Doubt on a recurrence equation

Question

I have the following recursive equation for a pmf $P(s)$: $$P(s+1)=2 \lambda (1-\lambda) P(s)+ \lambda^2 \sum_{s'=0}^s P(s') P(s-s')$$ Here $s$ is a natural number and I have two initial conditions $P(0)=0$ and $P(1)=(1-\lambda)^2$. I tried to solve it using a generating function $G(x)=\sum_{s=0}^\infty x^s P(s)$. Using it I get: $$\frac{1}{x} G(x)=2 \lambda (1-\lambda) G(x) + \lambda^2 G^2(x)$$ but I think something is wrong (i.e. it does not satisfy $G(1)=1$). Any suggestions?

Answer 1

As the recurrence does not hold for $s=0$ we should have

\begin{align}G(x)&=\sum_{n=0}^\infty P(n)x^n\\&=(1-\lambda)^2x+\sum_{n=1}^\infty P(n+1)x^{n+1}\\&=(1-\lambda)^2x+\sum_{n=1}^\infty[2\lambda(1-\lambda)P(n)+\lambda^2\sum_{k=0}^nP(k)P(n-k)]x^{n+1}\\&=(1-\lambda)^2x+2\lambda(1-\lambda)xG(x)+\lambda^2xG(x)^2\end{align}

which satisfies $G(1)=1$.

Answer 2

Cintuing Simply Beautiful Art's work.

$G(x)=(1-\lambda)^2x+2\lambda(1-\lambda)xG(x)+\lambda^2xG(x)^2 $

so, writing $c$ for $\lambda$,

$0 =c^2xG(x)^2+(2c(1-c)x-1)G(x)+(1-c)^2x $.

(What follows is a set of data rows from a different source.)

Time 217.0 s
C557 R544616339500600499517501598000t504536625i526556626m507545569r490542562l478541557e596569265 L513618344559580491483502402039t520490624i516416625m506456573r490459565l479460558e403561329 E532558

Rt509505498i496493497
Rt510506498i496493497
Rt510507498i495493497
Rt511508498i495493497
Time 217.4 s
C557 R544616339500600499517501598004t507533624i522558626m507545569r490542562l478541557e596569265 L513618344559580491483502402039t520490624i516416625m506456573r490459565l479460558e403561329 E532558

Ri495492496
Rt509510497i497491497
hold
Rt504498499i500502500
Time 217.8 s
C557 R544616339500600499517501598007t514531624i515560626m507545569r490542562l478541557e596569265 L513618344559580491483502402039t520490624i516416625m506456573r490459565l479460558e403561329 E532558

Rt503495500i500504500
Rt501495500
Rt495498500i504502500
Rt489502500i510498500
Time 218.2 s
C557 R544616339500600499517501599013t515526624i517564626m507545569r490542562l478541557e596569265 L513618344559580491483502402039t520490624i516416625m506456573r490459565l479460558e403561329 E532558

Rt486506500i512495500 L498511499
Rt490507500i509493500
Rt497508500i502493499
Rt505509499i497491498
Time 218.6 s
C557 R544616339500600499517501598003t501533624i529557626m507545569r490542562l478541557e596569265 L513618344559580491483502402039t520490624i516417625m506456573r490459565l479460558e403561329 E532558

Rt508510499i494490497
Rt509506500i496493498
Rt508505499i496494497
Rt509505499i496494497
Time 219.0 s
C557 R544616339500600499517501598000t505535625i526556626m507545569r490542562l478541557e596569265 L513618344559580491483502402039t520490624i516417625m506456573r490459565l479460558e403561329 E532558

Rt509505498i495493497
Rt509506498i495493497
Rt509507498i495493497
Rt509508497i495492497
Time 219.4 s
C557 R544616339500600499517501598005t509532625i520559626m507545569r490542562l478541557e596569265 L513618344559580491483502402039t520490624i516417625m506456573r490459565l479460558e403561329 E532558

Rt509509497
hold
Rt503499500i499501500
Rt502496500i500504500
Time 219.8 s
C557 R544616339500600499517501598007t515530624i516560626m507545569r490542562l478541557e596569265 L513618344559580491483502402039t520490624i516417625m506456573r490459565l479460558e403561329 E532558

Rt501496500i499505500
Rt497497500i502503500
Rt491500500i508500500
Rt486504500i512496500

$\begin{array}\\ D &=(2c(1-c)x-1)^2-4c^2x(1-c)^2x\\ &=4c^2(1-c)^2x^2 -4c(1-c)x+1-4c^2x(1-c)^2x\\ &=-4c(1-c)x+1\\ &=1+(4c^2-4c)x\\ &=1+(4c^2-4c+1-1)x\\ &=1-x+(2c-1)^2x\\ \end{array} $

so

$\begin{array}\\ G(x) &=\dfrac{-(2c(1-c)x-1)\pm\sqrt{1-x+(2c-1)^2x}}{2c^2x}\\ &=\dfrac{2c^2x-2c+1\pm\sqrt{1-x+(2c-1)^2x}}{2c^2x}\\ &=1-\dfrac{2c-1\mp\sqrt{1-x+(2c-1)^2x}}{2c^2x}\\ G(1) &=1-\dfrac{2c-1\mp\sqrt{(2c-1)^2}}{2c^2}\\ &=1-\dfrac{2c-1\mp(2c-1)}{2c^2}\\ &=1-\dfrac{0, 4c-2}{2c^2}\\ &=1, 1-\dfrac{3c-1}{c^2}\\ \end{array} $

So $G(1) = 1$ for the positive square root.